Paleobiology Database now CC BY
Puneet Kishor, December 19th, 2013
now available under
Paleontology, the description and biological classification of fossils, has spawned countless field expeditions, museum trips, and hundreds of thousands of publications. The construction of databases that aggregate these descriptive data on fossils in a way that allows large-scale, synthetic questions to be addressed, such as the long-term history of biodiversity and rates of biological extinction and origination during global environment change, has greatly expanded the intellectual reach of paleontology and has led to many important new insights into macroevolutionary and macroecological processes.

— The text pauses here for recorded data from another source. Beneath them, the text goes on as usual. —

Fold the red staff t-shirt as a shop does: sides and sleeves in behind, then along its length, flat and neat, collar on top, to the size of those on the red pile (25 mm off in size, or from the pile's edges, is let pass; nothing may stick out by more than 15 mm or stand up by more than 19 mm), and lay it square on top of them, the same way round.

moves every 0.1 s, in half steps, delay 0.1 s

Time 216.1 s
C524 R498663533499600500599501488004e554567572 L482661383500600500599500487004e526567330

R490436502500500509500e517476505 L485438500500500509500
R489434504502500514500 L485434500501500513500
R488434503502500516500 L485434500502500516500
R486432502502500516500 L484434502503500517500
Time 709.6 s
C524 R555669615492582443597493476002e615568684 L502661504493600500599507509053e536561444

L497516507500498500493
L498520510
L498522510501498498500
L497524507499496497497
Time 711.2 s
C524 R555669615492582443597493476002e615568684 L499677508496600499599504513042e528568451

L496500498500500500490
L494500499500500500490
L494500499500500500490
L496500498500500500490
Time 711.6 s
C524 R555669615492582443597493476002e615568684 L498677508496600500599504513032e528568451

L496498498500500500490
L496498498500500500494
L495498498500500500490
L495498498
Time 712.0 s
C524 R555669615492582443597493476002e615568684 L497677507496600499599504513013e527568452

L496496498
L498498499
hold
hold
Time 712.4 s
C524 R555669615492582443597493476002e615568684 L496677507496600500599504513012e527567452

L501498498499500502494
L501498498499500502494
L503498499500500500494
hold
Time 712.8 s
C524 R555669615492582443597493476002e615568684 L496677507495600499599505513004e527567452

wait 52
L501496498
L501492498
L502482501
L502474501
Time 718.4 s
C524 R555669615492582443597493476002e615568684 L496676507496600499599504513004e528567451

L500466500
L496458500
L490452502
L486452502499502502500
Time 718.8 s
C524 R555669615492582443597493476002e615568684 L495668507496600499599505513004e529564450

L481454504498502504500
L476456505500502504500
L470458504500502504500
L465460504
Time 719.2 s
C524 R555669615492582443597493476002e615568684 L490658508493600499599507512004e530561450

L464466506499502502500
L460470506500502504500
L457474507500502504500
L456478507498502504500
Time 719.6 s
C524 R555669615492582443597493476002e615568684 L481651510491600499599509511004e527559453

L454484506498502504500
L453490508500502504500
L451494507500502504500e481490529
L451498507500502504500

One of the largest compendia of fossil data assembled to date is the Paleobiology Database (PBDB), founded in 1998 by John Alroy and Charles Marshall. These two pioneers assembled a small team of scientists who were motivated to generate the first geographically-explicit, sampling standardized global biodiversity curve. The PBDB has since grown to include an international group of more than 150 contributing scientists with diverse research agendas. Collectively, this body of volunteer and grant-supported investigators have spent more than 9 continuous person years entering more than 280,000 taxonomic names, nearly 500,000 published opinions on the status and classification of those names, and over 1.1 million taxonomic occurrences. Some PBDB data derive from the original fieldwork and specimen-based studies of the contributors, but the majority of the data were extracted from the text, figures, and tables of over 48,000 published papers, books, and monographs that span the range of topics covered by paleontology. Their efforts have been well rewarded by enabling new science. As of December 2013, the PBDB had produced almost two hundred official peer reviewed publications, all of which address scientific questions that cannot be adequately answered without such a database.
|Ptyagnostus atavus or Leiopyge calva Zone (Cambrian of the United States)|
|PaleoDB collection 262: authorized by Jack Sepkoski, entered by Mike Sommers on 20.11.1998|
Shift to CC BY
From its inception, the paleontologists who have invested the most effort in entering data have made decisions about data management and access policies, which ultimately brings up the important questions of proper licensing and citation. In the first application of the PBDB licensing policy, the individual contributors chose their own CC license for each fossil collection record. As a result there were three kinds of contributors: those who didn’t know what to do, didn’t care, or didn’t know about the new policy that required them to specify how existing collections should be licensed (55% of the data), those who selected the most restricted option available to them (34% of the data), and those who selected the most unrestricted option available to them (10% of the data).
This received mostly negative response via social media and other outlets, partly because of the increased attention the database was receiving during a leadership and governance transition. Naturally, the governance group responded to the community feedback. The first actual action was by individual contributors. Many of the contributors who either didn’t know about CC licenses or who didn’t think fully about their meaning and implications changed their own individual licenses. This always went from a more restrictive license to the least restrictive option available to them: CC BY. That wave of individual choices towards the least restrictive license immediately shifted the balance for records in the database. At that point, only one contributor had a restrictive license, and the governance group quickly moved to adopt one single unifying license for the database: CC BY. Now, all new records are explicitly CC BY as part of database policy, although individual contributors still have the option of placing a moratorium on the public release of their own new data so as to protect their individual scientific interests.
Future of PBDB
In addition to being a scientific asset to the field of paleontology, the PBDB and other databases like it provide an addition means by which to participate in rapidly emerging initiatives and developments in cyberinfrastructure. To increase its reach in this area, the PBDB now has an Application Programming Interface (API), which makes data more easily and transparently accessible, both to individual researchers and to applications, such as the open source web application PBDB Navigator and the Mancos iOS mobile application. Both of these applications are built on the public API and are designed to allow the history of life and environment documented by the PBDB to be more discoverable. These new modes of interactivity and visualization highlight unintended, but potentially useful, aspects of the PBDB. The PBDB API has facilitated a loosely coupled integration with other related but independently managed biological and paleontological database initiatives and online resources, such as the Neotoma Paleoecology Database, Morphobank, and the Encyclopedia of Life. The PBDB API can also be harnessed by geoscientists outside of paleontology, thereby facilitating the integration of paleontological data with diverse types of data and model output, such as paleogeographic plate rotation and geophysical models in GPlates. The liberal CC BY license ensures interoperability and data access necessary to facilitate fundamentally new science and because it expands the reach of paleontology to a broader community of researchers and educators than is possible via any single website or application.